Entretanto, não foram atendidas outras reclamações da oposição, como libertação de presos políticos, fim da prolongada Lei de Emergência e a destituição do gabinete designado por Mubarak. Sem representação parlamentar nem Constituição, várias organizações, na maioria integrada por jovens, tentam preencher o vazio político.

A que mais se destaca é a Coalizão de Jovens 25 de Janeiro, criada no primeiro dia da revolta. Está integrada por vários movimentos juvenis: Liberdade e Justiça, 6 de Abril, Campanha Juvenil para Mohammad El Baradei e Jovens pela Mudança. Também compreende a juventude de vários partidos da oposição, como Irmandade Muçulmana, Karama, Wafd, Ghad, Tagammu e Frente Democrática.

“A autoridade legítima não deriva da Constituição de 1971, mas da Revolução de 25 de Janeiro”, diz uma declaração divulgada pela Coalizão pouco depois da renúncia do presidente. A entidade tem outras reclamações que se somam às anteriores, como dissolução do governante Partido Nacional Democrático, de Mubarak. Também expressou sua vontade de “supervisionar as medidas tomadas pelo Conselho das Forças Armadas para garantir o cumprimento das reclamações da população”.

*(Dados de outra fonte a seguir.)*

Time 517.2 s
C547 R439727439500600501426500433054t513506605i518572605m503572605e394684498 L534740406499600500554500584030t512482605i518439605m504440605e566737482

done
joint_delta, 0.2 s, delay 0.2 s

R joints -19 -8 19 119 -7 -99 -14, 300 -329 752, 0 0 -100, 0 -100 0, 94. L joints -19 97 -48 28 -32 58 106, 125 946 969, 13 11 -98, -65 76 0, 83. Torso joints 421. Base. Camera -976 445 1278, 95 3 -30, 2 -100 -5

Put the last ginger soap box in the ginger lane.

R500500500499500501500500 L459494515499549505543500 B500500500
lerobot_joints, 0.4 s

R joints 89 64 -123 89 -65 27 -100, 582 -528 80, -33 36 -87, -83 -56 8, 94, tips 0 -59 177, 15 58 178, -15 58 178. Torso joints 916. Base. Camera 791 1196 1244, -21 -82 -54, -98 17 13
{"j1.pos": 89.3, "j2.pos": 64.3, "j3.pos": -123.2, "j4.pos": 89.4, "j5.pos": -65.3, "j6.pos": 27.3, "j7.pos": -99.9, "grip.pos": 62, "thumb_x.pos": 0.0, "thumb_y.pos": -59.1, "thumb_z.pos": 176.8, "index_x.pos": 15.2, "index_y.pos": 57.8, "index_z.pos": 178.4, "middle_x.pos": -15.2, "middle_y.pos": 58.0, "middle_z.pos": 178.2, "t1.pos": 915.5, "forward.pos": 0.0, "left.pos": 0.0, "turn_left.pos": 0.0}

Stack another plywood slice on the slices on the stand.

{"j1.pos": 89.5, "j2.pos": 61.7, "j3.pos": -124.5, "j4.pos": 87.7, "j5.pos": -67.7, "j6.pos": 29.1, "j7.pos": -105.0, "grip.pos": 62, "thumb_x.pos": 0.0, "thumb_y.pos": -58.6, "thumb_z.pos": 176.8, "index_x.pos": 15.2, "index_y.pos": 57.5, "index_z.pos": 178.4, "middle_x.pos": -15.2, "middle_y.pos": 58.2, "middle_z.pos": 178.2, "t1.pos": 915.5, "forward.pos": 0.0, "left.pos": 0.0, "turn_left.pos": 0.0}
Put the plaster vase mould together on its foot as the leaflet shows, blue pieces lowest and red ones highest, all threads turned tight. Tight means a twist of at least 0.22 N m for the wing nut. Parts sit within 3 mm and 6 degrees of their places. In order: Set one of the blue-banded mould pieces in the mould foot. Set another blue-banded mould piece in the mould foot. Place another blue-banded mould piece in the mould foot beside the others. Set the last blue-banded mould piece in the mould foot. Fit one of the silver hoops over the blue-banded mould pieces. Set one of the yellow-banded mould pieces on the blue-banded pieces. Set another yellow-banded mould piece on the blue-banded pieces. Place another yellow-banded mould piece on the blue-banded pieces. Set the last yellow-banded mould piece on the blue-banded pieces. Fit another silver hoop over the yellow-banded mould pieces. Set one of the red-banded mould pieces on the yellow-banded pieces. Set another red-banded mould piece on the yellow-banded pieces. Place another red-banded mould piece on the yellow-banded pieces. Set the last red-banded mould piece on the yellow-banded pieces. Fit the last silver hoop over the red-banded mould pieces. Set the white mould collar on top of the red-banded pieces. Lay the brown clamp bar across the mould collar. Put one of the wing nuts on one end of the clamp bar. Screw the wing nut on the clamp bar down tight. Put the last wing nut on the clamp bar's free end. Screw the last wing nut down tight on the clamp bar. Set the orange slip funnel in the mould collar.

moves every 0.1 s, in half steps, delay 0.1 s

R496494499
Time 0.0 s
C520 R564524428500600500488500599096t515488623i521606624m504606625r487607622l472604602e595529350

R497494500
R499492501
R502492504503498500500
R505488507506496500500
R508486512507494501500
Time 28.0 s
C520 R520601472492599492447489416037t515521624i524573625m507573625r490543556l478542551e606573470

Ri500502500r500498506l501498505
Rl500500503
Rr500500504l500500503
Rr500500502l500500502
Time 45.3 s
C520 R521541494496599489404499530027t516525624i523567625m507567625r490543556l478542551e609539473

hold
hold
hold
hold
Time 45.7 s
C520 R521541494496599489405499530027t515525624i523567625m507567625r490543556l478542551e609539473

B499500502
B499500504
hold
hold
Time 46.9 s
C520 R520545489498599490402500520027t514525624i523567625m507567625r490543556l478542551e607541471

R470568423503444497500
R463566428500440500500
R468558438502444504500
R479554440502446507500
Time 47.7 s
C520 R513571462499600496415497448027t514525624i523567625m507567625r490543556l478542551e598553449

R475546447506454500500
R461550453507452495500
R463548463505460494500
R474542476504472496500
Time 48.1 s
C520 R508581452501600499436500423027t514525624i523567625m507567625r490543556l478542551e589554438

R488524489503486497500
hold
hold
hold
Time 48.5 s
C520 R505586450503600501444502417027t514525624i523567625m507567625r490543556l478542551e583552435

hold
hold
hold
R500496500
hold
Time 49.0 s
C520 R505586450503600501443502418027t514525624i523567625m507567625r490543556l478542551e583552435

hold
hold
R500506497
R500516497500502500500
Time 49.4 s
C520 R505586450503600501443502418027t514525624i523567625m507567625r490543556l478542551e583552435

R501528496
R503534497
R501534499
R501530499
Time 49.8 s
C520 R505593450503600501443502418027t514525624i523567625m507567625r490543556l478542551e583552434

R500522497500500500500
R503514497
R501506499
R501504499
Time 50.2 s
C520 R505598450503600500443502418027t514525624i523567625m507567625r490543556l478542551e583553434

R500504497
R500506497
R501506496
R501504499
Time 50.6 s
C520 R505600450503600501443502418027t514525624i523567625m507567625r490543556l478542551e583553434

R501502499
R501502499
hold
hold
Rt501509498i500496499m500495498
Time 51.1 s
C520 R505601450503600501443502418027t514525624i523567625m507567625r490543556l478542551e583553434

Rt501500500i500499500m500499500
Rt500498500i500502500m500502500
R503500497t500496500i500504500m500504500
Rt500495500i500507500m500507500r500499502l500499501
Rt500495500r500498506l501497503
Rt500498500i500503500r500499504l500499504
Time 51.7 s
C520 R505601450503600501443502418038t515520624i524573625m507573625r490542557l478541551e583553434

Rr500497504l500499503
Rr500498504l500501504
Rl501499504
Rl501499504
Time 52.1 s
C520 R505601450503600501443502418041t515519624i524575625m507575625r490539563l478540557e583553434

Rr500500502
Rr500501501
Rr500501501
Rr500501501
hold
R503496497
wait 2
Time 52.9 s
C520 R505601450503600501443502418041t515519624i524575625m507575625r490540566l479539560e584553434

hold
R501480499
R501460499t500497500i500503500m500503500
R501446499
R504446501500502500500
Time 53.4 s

Porém, esclareceu que “não temo o monopólio” sobre a revolução. “Nenhuma pessoa tem direito de falar em nome da revolução, nem mesmo nós”, disse à IPS o coordenador de imprensa do Movimento 6 de Abril, Injie Hamdi. “A revolta de 25 de janeiro pertence a todos”, acrescentou. A Coalizão surgiu quase em seguida ao início das mobilizações, mas vários movimentos adotaram o nome 25 de Janeiro após a queda de Mubarak.

Um grupo de destacados intelectuais, escritores, comunicadores e alguns jovens líderes anunciaram, no dia 16, a formação do Conselho de Líderes da Revolução de 25 de Janeiro, cuja missão é “fazer o acompanhamento dos êxitos”. Até alguns membros do partido governante subiram no trem revolucionário após a renúncia de Mubarak e anunciaram a intenção de criar o Partido 25 de Janeiro com jovens. Mas foram ridicularizados.

“Com a saída de Mubarak foi cortada a cabeça da corrupção, e seu corpo permanece intacto”, disse Injie. “Um corpo que consiste em figuras associadas ao regime, incluídos podres funcionários de segurança, empresários e outros que se beneficiam da imoralidade”, acrescentou. “Toda tentativa de regresso disfarçado do partido de Mubarak está destinado ao fracasso pela crescente conscientização política da população”, afirmou Amr al Shobki, analista do Centro Al Ahram de Estudos Políticos e Estratégicos.

No dia 2 deste mês, nono dia de protestos, foi criado o Conselho de Sábios para mediar manifestantes e regime. Estava integrado por intelectuais e empresários, como o ganhador do Nobel de Química, Ahmed Zeweil, e o multimilionário copto Naguib Sawiris. Também foi rapidamente rejeitado pelos líderes dos protestos, muitos dos quais o viram como um estratagema para prolongar a vida do sistema. “Essa gente não nos representa, não se aproximaram para conversar”, disse à IPS o coordenador do Movimento 6 de Abril, Ahmed Maher. “Além disso, rechaçamos toda negociação prévia à renúncia incondicional de Mubarak”, acrescentou.

Os jovens líderes revolucionários também arremeteram contra os partidos de oposição “oficiais”, muitos dos quais no pior da revolta deram seu apoio ao regime. “Pediram com urgência que os manifestantes aceitassem as concessões do regime e suspendessem as manifestações. Quando Mubarak partiu deram uma guinada de 180 graus”’, afirmou Injie. A competição para ser a voz dos manifestantes “seguirá até haver eleições presidenciais e parlamentares. Depois, os eleitos terão autoridade para falar pelo povo”, disse Amr al Shobki.